Outra dimensão da proposição de FLV é a natureza da escolha. Nessa dimensão há o interesse por escolhas mutuamente excludentes, ou seja, a escolha por uma prática contábil exclui a possibilidade de uso de outra, mas ambas são igualmente aceitas. É o caso da escolha dos métodos PEPS ou média ponderada, itens de divulgação, vida útil e outras escolhas normalmente reguladas por órgãos de contabilidade. Francis (2001) também acrescenta a dimensão quanto ao impacto no resultado. São as escolhas cujas origens se encontram na definição dos custos e reconhecimento de receitas de modo a impactar o lucro declarado período a período.
Assim, a taxonomia de Fields et al. (2001) constitui-se da ideia que: a) a contabilidade atua na mitigação de conflitos entre agentes da relação contratual da firma; b) o método contábil se constitui no meio de comunicação de informações privadas entre o gestor e os demais agentes, e; c) a regulação da contabilidade afeta a qualidade e a quantidade de informações financeiras divulgadas.
O cerne da discussão de Fields et al. (2001) reside na dificuldade de obtenção de dados críveis nas pesquisas sobre teoria da agência. O fato de todas as transações ocorrerem no âmbito da firma dificulta a coleta e a tabulação de dados capazes de relacionar variáveis voltadas a distinguir os interesses do principal e do agente.
A real motivação de uma escolha contábil, por si só, já gera a dificuldade de entendimento quanto ao interesse do gestor. Conforme Fields et al. (2001), os órgãos reguladores tem demonstrado preocupação quanto ao número de escolhas possíveis à disposição do gestor. Para os autores, os reguladores devem entender as vantagens e desvantagens de permitir escolha e determinar o nível ‘ideal’ de discrição.
As pesquisas, conforme Fields et al. (2001), normalmente partem do pressuposto de haver interesse utilitarista pelo agente e do seu desconhecimento pelo principal. Essa visão acaba fragilizando os resultados apresentados no sentido de não explorar os fatores endógenos envolvidos durante a contratação. Possivelmente alguns aspectos considerados frágeis para o principal já possam ter sido precificados durante a negociação, por exemplo.

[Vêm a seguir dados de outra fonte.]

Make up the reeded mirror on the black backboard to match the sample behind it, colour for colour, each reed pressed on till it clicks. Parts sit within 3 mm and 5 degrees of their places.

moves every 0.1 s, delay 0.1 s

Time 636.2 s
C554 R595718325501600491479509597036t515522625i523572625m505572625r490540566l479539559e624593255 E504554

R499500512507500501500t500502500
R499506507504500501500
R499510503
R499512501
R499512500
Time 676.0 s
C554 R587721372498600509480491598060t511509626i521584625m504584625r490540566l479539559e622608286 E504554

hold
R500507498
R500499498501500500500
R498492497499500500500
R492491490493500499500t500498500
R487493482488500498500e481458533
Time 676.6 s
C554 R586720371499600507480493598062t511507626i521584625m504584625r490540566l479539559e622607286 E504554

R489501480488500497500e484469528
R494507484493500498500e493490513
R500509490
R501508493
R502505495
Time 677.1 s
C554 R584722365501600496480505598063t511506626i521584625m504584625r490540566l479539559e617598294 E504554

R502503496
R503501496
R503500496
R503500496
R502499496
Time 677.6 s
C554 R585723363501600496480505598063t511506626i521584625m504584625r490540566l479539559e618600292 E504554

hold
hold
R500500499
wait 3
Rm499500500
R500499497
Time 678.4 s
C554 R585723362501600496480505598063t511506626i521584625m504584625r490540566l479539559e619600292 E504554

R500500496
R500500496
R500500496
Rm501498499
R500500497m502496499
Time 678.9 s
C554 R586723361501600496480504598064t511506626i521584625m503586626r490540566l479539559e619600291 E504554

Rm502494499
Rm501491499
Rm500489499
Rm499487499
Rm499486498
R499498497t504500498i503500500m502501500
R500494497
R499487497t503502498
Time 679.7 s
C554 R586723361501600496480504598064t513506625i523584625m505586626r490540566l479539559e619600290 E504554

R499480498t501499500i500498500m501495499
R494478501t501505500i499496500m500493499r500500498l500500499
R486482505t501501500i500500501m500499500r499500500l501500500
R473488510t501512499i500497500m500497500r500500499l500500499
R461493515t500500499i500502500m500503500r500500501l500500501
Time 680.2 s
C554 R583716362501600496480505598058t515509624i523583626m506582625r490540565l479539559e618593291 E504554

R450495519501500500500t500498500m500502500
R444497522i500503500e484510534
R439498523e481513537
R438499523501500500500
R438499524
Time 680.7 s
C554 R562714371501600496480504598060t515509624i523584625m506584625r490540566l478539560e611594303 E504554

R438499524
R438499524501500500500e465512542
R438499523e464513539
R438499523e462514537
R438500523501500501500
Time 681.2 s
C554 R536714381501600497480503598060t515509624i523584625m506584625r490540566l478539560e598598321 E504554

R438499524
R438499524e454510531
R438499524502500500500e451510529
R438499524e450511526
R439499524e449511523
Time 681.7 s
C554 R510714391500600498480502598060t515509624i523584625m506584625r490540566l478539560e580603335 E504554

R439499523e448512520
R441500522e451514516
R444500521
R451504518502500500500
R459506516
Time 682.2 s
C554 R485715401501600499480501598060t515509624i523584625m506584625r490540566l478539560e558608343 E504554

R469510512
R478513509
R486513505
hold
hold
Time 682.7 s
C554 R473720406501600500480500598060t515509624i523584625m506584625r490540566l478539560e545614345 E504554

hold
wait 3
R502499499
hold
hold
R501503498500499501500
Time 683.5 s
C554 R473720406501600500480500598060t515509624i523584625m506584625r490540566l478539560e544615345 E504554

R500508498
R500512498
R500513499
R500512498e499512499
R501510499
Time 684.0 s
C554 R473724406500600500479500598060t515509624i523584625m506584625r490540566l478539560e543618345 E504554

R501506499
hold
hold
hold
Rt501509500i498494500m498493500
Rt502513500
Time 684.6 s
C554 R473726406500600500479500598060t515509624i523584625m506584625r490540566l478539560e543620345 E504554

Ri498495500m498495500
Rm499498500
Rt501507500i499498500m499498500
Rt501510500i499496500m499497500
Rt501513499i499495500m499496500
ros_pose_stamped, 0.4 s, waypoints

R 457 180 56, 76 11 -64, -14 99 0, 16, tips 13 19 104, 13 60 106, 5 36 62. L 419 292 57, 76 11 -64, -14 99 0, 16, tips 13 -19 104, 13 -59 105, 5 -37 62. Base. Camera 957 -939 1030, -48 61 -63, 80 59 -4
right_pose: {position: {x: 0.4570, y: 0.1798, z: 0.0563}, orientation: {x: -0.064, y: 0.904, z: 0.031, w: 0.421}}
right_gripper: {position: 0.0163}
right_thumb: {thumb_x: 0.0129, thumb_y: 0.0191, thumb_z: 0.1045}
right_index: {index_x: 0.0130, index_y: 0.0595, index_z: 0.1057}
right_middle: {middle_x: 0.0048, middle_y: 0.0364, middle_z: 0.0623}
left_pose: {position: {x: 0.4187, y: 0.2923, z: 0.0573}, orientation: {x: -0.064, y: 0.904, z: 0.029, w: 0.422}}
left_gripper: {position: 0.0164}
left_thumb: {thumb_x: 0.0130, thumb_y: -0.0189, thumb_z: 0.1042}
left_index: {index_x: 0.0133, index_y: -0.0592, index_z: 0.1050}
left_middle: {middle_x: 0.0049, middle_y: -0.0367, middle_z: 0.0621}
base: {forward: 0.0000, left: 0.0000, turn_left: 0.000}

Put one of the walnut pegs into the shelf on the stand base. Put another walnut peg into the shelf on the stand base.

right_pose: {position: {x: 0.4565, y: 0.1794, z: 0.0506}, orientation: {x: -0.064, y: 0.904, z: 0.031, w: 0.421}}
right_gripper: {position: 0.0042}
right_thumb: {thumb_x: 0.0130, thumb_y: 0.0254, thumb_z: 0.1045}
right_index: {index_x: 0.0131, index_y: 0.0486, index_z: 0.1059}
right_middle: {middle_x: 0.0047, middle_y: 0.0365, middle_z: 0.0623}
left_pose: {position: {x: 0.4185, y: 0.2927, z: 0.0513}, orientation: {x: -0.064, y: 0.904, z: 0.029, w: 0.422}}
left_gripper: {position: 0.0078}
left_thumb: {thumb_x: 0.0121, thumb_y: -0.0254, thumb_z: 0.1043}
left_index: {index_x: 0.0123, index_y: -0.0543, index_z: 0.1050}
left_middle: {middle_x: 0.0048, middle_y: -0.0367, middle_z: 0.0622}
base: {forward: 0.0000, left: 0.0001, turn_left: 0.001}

Do exposto, é possível buscar reflexões quanto a dificuldade de se mensurar o impacto das divergências de interesse entre principal e agentes nas organizações. Tal como propõe Francis (2001), as críticas de Fields et al. (2001) quanto aos achados de pesquisas envolvendo a relação principal-agente são, na realidade, um meio para melhoria das pesquisas, constituindo-se em desafio para novos pesquisadores. Questões quanto a implicação dos métodos contábeis e proposição de novos modelos analíticos para escolhas contábeis são fundamentais para novos estudos, embora se reconheça a dificuldade de suas implementações dada a endogeneidade das escolhas contábeis.
Coase, R. H. (1937). The nature of the firm. Economica, 4, 386-405.
Fields, T. D., Lys, T. Z. & Vincent, L. (2001). Empirical research on accounting choice. Journal of Accounting and Economics, 31(1-3), 255-307.
Francis J. Discussion of empirical research on accounting choice. Journal of Accounting and Economics. 31(1-3), 309-319.
Jensen, M. C. & Meckling, W. H. (1976). Theory of the firm: managerial behavior agency, costs and ownership structure. Journal of Financial Economics, 3(4), 305-360.
Lambert, R. A. (2001). Contracting theory and accounting. Journal of Accounting and Economics, 32(1–3), 3-87.
Magee R. P. (2001). Discussion of ‘‘Contracting theory and accounting’’. Journal of Accounting and Economics, 32 (1–3), 89-96, 2001.